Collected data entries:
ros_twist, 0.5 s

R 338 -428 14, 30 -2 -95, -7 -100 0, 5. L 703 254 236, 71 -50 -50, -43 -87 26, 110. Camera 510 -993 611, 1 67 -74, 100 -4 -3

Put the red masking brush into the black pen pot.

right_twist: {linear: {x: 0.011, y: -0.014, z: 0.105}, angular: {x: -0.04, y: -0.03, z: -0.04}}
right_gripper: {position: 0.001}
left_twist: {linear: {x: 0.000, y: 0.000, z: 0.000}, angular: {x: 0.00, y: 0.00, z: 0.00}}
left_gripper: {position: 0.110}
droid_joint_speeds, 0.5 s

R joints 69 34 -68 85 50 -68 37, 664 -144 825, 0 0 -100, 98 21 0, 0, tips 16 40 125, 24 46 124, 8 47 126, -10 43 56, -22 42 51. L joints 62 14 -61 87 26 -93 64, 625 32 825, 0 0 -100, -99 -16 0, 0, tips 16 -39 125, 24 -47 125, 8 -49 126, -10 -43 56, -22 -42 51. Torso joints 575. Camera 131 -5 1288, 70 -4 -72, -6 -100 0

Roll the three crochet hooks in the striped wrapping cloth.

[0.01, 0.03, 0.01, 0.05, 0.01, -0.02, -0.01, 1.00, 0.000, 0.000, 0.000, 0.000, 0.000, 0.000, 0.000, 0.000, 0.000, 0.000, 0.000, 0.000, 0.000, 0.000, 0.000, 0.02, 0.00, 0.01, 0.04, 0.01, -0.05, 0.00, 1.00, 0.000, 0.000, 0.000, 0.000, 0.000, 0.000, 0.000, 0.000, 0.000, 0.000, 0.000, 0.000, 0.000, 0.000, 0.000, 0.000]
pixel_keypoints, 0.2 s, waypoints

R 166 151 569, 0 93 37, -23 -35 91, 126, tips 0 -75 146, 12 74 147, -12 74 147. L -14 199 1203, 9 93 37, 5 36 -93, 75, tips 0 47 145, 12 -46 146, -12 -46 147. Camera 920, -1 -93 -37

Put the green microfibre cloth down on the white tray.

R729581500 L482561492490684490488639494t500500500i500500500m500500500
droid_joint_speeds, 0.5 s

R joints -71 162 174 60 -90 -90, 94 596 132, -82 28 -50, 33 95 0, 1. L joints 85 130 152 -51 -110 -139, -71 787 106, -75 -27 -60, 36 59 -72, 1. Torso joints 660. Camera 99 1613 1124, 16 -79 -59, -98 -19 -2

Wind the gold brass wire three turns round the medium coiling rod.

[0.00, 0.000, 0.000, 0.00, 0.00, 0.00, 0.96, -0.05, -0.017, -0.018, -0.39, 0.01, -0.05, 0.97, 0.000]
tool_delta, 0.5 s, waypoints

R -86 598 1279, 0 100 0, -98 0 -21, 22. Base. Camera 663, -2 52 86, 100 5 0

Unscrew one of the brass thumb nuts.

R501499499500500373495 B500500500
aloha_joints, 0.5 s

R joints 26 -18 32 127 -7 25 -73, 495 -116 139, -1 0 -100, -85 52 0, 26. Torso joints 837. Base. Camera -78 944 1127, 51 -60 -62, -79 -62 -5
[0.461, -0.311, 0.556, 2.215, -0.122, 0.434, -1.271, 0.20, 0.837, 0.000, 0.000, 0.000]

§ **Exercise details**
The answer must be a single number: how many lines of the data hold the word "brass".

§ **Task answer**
2